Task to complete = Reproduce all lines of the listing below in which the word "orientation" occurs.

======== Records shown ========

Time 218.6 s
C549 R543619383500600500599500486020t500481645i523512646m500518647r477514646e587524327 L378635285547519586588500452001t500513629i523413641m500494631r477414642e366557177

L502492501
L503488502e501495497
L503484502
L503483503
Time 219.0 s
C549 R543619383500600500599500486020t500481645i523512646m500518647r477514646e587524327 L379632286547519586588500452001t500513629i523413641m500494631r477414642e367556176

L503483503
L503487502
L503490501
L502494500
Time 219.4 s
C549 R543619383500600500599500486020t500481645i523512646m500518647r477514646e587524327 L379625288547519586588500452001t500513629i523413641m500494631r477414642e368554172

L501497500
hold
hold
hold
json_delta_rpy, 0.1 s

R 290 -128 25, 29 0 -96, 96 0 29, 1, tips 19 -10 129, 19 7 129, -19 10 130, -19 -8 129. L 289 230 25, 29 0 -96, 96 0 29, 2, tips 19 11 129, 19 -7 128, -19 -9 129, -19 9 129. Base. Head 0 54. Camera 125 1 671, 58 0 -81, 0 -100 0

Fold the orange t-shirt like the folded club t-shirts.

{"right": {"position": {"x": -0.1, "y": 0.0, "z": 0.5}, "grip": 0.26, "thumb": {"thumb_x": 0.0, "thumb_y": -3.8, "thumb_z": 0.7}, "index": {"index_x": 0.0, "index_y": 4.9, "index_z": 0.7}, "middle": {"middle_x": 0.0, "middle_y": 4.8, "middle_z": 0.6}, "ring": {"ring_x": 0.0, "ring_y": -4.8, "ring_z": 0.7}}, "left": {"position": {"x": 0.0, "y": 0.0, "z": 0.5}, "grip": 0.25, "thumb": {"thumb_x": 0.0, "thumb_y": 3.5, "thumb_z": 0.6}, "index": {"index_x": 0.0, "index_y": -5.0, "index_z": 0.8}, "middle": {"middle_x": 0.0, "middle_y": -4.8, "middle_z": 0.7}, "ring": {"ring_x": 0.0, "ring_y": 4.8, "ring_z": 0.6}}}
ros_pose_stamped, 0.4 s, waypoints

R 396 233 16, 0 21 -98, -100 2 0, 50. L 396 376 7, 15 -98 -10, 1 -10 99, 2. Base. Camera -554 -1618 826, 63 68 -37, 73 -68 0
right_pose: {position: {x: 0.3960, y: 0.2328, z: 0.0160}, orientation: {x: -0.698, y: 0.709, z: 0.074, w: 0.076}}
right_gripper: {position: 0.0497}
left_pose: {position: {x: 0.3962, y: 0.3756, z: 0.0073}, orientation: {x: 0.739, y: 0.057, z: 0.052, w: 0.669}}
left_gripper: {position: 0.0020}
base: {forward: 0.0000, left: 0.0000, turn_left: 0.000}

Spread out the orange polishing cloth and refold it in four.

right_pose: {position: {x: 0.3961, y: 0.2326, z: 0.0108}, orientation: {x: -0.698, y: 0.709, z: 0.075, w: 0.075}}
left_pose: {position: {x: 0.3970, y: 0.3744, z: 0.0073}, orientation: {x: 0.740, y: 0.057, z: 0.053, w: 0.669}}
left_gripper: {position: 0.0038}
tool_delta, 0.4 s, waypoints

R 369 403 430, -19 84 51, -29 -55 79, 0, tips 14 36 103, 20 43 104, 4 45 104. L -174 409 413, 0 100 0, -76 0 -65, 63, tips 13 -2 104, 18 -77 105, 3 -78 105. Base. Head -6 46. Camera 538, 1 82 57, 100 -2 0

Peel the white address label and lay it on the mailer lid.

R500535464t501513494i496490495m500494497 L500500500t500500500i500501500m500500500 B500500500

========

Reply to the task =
right_pose: {position: {x: 0.3960, y: 0.2328, z: 0.0160}, orientation: {x: -0.698, y: 0.709, z: 0.074, w: 0.076}}
left_pose: {position: {x: 0.3962, y: 0.3756, z: 0.0073}, orientation: {x: 0.739, y: 0.057, z: 0.052, w: 0.669}}
right_pose: {position: {x: 0.3961, y: 0.2326, z: 0.0108}, orientation: {x: -0.698, y: 0.709, z: 0.075, w: 0.075}}
left_pose: {position: {x: 0.3970, y: 0.3744, z: 0.0073}, orientation: {x: 0.740, y: 0.057, z: 0.053, w: 0.669}}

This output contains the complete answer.